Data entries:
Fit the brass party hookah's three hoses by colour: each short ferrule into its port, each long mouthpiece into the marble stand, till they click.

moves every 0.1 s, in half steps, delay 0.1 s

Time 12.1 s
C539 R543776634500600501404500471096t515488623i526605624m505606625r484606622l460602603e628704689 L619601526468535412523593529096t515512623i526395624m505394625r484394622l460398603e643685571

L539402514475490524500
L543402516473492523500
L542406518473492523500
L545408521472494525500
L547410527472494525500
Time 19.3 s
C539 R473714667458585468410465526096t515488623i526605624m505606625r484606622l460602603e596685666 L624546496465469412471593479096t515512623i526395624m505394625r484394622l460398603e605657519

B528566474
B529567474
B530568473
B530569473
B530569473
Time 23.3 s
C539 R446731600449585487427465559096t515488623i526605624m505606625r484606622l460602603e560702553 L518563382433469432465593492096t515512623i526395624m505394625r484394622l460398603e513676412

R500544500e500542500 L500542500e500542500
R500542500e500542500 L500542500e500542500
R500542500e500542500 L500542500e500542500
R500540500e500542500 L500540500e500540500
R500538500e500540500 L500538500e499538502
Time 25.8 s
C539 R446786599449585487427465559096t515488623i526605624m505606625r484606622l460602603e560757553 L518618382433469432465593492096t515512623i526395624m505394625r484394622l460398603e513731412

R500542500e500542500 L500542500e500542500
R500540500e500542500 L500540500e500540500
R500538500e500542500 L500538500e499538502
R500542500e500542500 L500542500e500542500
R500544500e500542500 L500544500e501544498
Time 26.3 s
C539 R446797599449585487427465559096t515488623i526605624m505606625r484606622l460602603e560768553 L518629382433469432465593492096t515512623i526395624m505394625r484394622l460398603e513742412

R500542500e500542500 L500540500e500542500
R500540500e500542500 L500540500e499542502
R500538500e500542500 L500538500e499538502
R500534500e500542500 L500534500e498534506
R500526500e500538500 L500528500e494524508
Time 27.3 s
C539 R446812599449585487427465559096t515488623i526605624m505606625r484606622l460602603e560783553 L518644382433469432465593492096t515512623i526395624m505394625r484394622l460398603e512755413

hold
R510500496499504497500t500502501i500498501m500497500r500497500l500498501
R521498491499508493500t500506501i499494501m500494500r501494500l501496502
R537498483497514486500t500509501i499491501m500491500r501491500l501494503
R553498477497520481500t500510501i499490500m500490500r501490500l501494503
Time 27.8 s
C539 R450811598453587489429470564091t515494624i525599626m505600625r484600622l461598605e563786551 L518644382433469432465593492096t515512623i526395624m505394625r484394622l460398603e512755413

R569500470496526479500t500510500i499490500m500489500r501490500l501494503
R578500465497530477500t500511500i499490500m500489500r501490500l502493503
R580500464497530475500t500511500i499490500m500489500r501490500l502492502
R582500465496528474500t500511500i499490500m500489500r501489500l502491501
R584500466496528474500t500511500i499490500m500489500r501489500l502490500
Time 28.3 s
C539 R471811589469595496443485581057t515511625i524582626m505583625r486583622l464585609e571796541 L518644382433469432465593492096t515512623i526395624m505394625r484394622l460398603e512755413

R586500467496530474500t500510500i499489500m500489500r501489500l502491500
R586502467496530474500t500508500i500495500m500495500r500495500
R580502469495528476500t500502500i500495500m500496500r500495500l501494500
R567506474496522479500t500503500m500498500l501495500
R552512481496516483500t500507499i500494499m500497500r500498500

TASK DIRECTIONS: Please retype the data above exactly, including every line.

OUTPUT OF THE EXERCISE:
Fit the brass party hookah's three hoses by colour: each short ferrule into its port, each long mouthpiece into the marble stand, till they click.

moves every 0.1 s, in half steps, delay 0.1 s

Time 12.1 s
C539 R543776634500600501404500471096t515488623i526605624m505606625r484606622l460602603e628704689 L619601526468535412523593529096t515512623i526395624m505394625r484394622l460398603e643685571

L539402514475490524500
L543402516473492523500
L542406518473492523500
L545408521472494525500
L547410527472494525500
Time 19.3 s
C539 R473714667458585468410465526096t515488623i526605624m505606625r484606622l460602603e596685666 L624546496465469412471593479096t515512623i526395624m505394625r484394622l460398603e605657519

B528566474
B529567474
B530568473
B530569473
B530569473
Time 23.3 s
C539 R446731600449585487427465559096t515488623i526605624m505606625r484606622l460602603e560702553 L518563382433469432465593492096t515512623i526395624m505394625r484394622l460398603e513676412

R500544500e500542500 L500542500e500542500
R500542500e500542500 L500542500e500542500
R500542500e500542500 L500542500e500542500
R500540500e500542500 L500540500e500540500
R500538500e500540500 L500538500e499538502
Time 25.8 s
C539 R446786599449585487427465559096t515488623i526605624m505606625r484606622l460602603e560757553 L518618382433469432465593492096t515512623i526395624m505394625r484394622l460398603e513731412

R500542500e500542500 L500542500e500542500
R500540500e500542500 L500540500e500540500
R500538500e500542500 L500538500e499538502
R500542500e500542500 L500542500e500542500
R500544500e500542500 L500544500e501544498
Time 26.3 s
C539 R446797599449585487427465559096t515488623i526605624m505606625r484606622l460602603e560768553 L518629382433469432465593492096t515512623i526395624m505394625r484394622l460398603e513742412

R500542500e500542500 L500540500e500542500
R500540500e500542500 L500540500e499542502
R500538500e500542500 L500538500e499538502
R500534500e500542500 L500534500e498534506
R500526500e500538500 L500528500e494524508
Time 27.3 s
C539 R446812599449585487427465559096t515488623i526605624m505606625r484606622l460602603e560783553 L518644382433469432465593492096t515512623i526395624m505394625r484394622l460398603e512755413

hold
R510500496499504497500t500502501i500498501m500497500r500497500l500498501
R521498491499508493500t500506501i499494501m500494500r501494500l501496502
R537498483497514486500t500509501i499491501m500491500r501491500l501494503
R553498477497520481500t500510501i499490500m500490500r501490500l501494503
Time 27.8 s
C539 R450811598453587489429470564091t515494624i525599626m505600625r484600622l461598605e563786551 L518644382433469432465593492096t515512623i526395624m505394625r484394622l460398603e512755413

R569500470496526479500t500510500i499490500m500489500r501490500l501494503
R578500465497530477500t500511500i499490500m500489500r501490500l502493503
R580500464497530475500t500511500i499490500m500489500r501490500l502492502
R582500465496528474500t500511500i499490500m500489500r501489500l502491501
R584500466496528474500t500511500i499490500m500489500r501489500l502490500
Time 28.3 s
C539 R471811589469595496443485581057t515511625i524582626m505583625r486583622l464585609e571796541 L518644382433469432465593492096t515512623i526395624m505394625r484394622l460398603e512755413

R586500467496530474500t500510500i499489500m500489500r501489500l502491500
R586502467496530474500t500508500i500495500m500495500r500495500
R580502469495528476500t500502500i500495500m500496500r500495500l501494500
R567506474496522479500t500503500m500498500l501495500
R552512481496516483500t500507499i500494499m500497500r500498500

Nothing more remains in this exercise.